As I read the stories of the crusaders and the missionaries like Fr. Damien, Isaac Jogues, Francis Xavier, Mother Theresa, who went to foreign lands spreading the Gospel to the heathen people I was on fire to do the same. They faced certain death and endless hardships and torture and yet they still persevered in spreading the Good News. I too was determined that I would travel to far away exotic lands spreading the good news of Jesus. I was ready to suffer and face all the hardships necessary in order to help save souls.
Reading the exciting adventures of Joan of Arc, Amelia Earhart, Cleopatra, Susan B. Anthony, Sally Ride and Annie Oakley made me determined to learn to do anything a man could do, only do it better. I would be a woman, but I would make my place in a man's world and they would all sit up and take notice.
The works of Leo Tolstoy, Shakespeare, Harriet Beecher Stowe, Boris Pasternak, Emily Dickinson, Anne Frank, Walt Whitman, made me fall in love with the written word and how it could inspire social change, move people to laughter, anger, sorrow and tears. The depth of emotion portrayed by the written word made me want to be an author of world renown. I was going to write books that inspired, motivated, comforted, led, evoked deep lasting life changing emotion. I would be known far and wide for my poetic prose, my deep understanding of human emotion and frailties and idiosyncrasies.
Once upon a time I was going to be noticed. I was going to do things..... important things.
Alas my once upon a time dreams have not come to fruition. I have not taken the world by storm. I have not brought about great change, or made important discoveries. I have not traveled to exotic lands preaching the Good News. Men have not sat up and taken notice that I was within their midst riding, and shooting and exploring and being their equal. I have not been an angel of mercy to men in agony on the battle field. I have not become a great leader inspiring loyalty and a love of God and country in my fellowman. I have not done anything grand or spectacular or particularly note worthy. I have not changed the world in any big way.

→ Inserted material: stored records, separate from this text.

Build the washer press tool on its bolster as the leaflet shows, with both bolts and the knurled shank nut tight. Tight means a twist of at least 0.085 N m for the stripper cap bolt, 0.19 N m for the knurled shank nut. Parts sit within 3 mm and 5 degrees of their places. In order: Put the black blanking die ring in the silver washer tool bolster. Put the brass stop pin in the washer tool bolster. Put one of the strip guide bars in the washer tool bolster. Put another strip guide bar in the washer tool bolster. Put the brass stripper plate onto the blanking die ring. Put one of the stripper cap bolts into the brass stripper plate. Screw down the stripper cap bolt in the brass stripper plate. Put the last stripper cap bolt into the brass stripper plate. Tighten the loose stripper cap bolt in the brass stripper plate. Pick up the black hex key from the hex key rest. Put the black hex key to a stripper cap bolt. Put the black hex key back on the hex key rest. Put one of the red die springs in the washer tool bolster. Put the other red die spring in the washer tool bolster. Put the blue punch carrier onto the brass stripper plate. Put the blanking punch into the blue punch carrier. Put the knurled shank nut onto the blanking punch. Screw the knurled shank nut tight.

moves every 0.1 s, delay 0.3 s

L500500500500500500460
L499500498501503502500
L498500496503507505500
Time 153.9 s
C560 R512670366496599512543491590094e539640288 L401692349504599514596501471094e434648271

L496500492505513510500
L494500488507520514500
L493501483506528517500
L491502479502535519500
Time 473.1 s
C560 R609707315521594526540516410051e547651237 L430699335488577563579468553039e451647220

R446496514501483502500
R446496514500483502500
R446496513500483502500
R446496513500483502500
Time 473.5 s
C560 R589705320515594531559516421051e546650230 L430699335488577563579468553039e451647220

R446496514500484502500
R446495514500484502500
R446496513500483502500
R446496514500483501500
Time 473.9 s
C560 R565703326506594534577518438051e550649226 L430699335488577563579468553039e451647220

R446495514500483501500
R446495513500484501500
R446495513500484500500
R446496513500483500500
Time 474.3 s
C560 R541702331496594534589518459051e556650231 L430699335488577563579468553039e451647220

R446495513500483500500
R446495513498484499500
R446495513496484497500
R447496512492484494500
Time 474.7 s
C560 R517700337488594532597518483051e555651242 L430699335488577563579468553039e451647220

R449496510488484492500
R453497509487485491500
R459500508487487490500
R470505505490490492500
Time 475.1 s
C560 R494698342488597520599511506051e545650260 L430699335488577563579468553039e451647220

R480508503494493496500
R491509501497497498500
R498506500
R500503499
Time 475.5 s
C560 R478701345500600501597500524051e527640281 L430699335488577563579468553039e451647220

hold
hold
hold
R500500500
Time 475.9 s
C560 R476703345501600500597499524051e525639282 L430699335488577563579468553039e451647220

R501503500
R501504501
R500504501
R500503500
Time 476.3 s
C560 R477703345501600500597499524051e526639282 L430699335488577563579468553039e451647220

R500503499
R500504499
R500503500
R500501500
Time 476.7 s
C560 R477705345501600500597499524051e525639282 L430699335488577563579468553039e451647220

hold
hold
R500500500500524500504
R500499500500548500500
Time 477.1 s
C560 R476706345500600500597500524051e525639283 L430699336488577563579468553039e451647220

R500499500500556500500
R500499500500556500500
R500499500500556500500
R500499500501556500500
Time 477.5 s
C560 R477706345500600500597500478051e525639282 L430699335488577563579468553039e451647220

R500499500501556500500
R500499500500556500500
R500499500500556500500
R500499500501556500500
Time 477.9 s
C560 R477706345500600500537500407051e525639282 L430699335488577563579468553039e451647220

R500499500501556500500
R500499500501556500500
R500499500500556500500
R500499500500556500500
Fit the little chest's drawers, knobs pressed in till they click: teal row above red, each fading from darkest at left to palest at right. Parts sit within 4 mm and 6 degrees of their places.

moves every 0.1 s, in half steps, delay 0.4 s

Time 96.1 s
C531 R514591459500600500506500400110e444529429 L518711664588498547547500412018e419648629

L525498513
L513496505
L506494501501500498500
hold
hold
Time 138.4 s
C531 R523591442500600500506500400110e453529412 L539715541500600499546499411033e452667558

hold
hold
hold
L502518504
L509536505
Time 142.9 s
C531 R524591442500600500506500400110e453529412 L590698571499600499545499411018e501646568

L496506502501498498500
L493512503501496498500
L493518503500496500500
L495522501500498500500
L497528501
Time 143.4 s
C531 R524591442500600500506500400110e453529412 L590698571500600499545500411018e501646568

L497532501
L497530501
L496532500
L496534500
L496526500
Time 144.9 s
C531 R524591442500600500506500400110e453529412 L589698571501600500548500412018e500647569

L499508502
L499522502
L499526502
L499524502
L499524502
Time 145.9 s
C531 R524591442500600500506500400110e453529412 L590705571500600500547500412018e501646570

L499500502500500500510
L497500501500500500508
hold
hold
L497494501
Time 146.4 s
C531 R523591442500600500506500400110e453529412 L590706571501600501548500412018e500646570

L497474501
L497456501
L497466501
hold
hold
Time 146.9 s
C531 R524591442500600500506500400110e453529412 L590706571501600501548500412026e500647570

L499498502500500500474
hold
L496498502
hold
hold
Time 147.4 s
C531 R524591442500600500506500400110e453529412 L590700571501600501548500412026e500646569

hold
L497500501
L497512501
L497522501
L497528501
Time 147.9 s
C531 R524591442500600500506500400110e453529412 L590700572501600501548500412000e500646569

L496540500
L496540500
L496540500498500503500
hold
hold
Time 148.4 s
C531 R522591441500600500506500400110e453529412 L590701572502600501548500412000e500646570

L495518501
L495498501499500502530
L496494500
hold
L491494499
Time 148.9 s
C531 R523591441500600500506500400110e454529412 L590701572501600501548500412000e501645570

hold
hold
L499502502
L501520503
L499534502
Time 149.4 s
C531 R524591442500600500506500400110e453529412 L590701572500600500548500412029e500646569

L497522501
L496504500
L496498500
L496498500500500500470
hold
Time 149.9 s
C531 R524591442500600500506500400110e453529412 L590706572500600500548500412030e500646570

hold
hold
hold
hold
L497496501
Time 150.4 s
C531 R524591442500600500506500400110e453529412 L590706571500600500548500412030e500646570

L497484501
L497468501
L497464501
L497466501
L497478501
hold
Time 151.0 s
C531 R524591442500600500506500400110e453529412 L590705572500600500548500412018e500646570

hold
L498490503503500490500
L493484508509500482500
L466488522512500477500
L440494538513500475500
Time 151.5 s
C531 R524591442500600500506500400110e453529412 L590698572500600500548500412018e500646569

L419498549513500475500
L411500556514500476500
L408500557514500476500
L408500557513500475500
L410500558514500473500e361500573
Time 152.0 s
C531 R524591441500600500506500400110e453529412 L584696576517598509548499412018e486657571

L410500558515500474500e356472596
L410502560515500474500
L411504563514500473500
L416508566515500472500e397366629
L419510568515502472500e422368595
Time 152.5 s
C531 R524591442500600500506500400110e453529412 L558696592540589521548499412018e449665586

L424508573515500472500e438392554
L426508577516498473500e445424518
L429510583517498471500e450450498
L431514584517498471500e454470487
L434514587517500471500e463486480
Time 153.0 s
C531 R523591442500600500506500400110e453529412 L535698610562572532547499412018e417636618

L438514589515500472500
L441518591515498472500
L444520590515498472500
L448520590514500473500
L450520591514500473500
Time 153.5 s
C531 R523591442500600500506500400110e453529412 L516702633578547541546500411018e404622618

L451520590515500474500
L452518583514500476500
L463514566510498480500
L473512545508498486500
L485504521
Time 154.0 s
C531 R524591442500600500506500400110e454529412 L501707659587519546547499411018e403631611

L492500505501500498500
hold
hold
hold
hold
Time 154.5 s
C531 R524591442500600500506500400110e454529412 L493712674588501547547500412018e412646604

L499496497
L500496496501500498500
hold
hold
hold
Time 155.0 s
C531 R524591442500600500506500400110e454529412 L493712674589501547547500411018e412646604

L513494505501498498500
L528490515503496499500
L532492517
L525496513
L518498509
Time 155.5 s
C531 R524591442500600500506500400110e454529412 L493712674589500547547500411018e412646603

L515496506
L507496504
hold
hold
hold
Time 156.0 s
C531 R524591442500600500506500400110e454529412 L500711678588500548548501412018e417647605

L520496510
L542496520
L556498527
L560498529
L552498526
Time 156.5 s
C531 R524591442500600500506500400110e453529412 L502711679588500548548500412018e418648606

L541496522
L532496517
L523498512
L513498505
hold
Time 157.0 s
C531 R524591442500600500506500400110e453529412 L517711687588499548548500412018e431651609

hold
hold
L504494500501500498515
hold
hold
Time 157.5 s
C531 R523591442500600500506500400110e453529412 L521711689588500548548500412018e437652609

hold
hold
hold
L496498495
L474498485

But maybe on a much smaller scale I have helped change the world. I am a "nurse" and minister to those in need when sickness, pain or injury strikes. I'm a "pioneer" and an "explorer of exotic lands" as I open young minds to the wonderful world we live in and how much there is to expolore and do and conquer. I am a "fearless missionary" when I talk of Jesus and teach the Gospel and try to put into practice in my everyday ordinary life what I preach and believe. I am a "fearless leader" to my children as I try to instill in them good morals, ethics, and values. My writings aren't anything spectacular or life changing, but perhaps they do bring comfort or laughter to those who read them. I know that in reality I am living a pretty obscure life, but that's OK, because in my own little corner of the Universe I have made a difference. And that's enough for me!
love this!!! i too, grew up thinking a lot of the same things as you. it's only recently that i realized the same...we do change the world, by our every action, in our every decision, in every moment. thanks for the great post!!!